Тут заместитель снова сделал протестующее движение, и ордена, покрывавшие его мундир, зазвенели. Я понял, в чем дело: уже долгое время темой разговоров служили своеобразные отношения, сложившиеся между ним, диктатором и любовницей диктатора, официально — “домоправительницей” президентской резиденции. По мнению одних, дама была близкой родственницей Кабана, другие считали ее бывшей возлюбленной заместителя, которую диктатор отбил у него, пользуясь своей властью. Как бы там ни было, но чему-то в этом роде заместитель был обязан своим положением… На лице могущественного идеолога промелькнуло ехидное выражение, словно подтверждавшее гривуазные слухи, однако оно свидетельствовало и о том, что оба правителя яростные соперники и смертельные враги и лишь жестокая и безжалостная рука диктатора удерживает их от того, чтобы они не вцепились друг другу в глотку.
Руководитель пропаганды искоса взглянул на заместителя диктатора. Потом он сказал:
— Признаю, тут ничего не поделаешь… А когда вы собираетесь этим заняться, господин профессор?
— Чем раньше, тем лучше, — ответил я, и мы договорились завтра рано утром — сегодня было слишком поздно — втроем поехать во дворец президента. Заместитель удалился с кислой физиономией.

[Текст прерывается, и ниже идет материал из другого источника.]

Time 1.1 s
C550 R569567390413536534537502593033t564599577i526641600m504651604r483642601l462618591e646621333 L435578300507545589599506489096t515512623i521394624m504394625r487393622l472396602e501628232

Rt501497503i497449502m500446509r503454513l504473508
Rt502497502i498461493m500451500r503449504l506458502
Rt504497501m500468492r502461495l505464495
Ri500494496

Это произошло сегодня. Еще до начала переговоров я вновь осмотрел президента и пришел к убеждению, что диктатор, собственно говоря, безнадежен и через очень короткое время все наши усилия окажутся тщетными. Следовательно, надо торопиться.

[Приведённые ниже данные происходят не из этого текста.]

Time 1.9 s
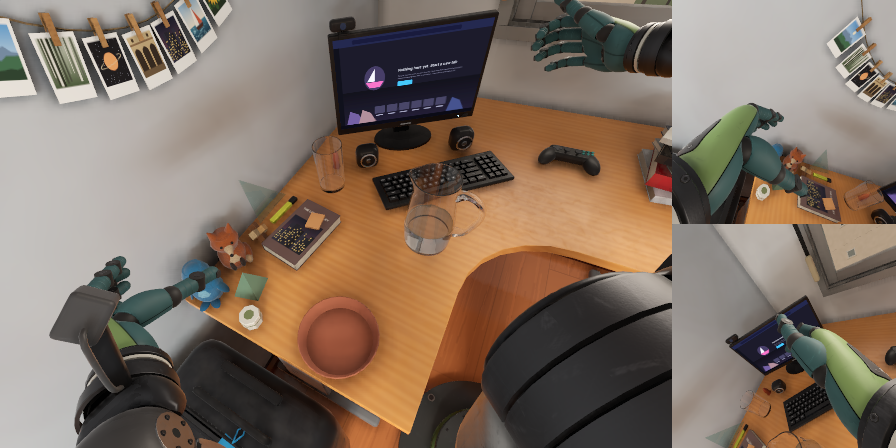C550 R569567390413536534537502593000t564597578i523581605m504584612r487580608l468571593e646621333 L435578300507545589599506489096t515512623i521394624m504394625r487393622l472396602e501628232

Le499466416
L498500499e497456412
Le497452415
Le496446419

Наконец настало время наиболее щепетильной части моего визита. Я спросил, можно ли мне повидаться с домоправительницей. Она пришла, и первое мое впечатление было двойственным и странным. Это была чрезвычайно эффектная зрелая красавица-брюнетка, но в ее сдержанных придворных манерах, движениях, голосе — одним словом, во всем ее физическом облике было что-то неприятное. А при мысли о возможности более близких отношений с ней я почувствовал чуть ли не отвращение. Мысленно сопоставив ее с Кабаном, я решил, что они вряд ли родственники… Объяснив, о чем пойдет речь, я сослался на врачебную этику и попросил обоих заместителей оставить нас вдвоем. Было видно, что Кабану стоило огромных усилий побороть себя и выполнить мою просьбу.
Об интимных подробностях беседы я писать не хочу.
С полученными во дворце хаотическими сведениями я вернулся в институт и еще раз осмотрел диктатора. В состоянии его перемен не было.
Вечером я информировал Фельсена о своих дворцовых впечатлениях. Он с удивлением спросил, зачем мне все это понадобилось. Я ничего не мог ему ответить, так как и сам действовал под влиянием каких-то смутных, сумбурных побуждений.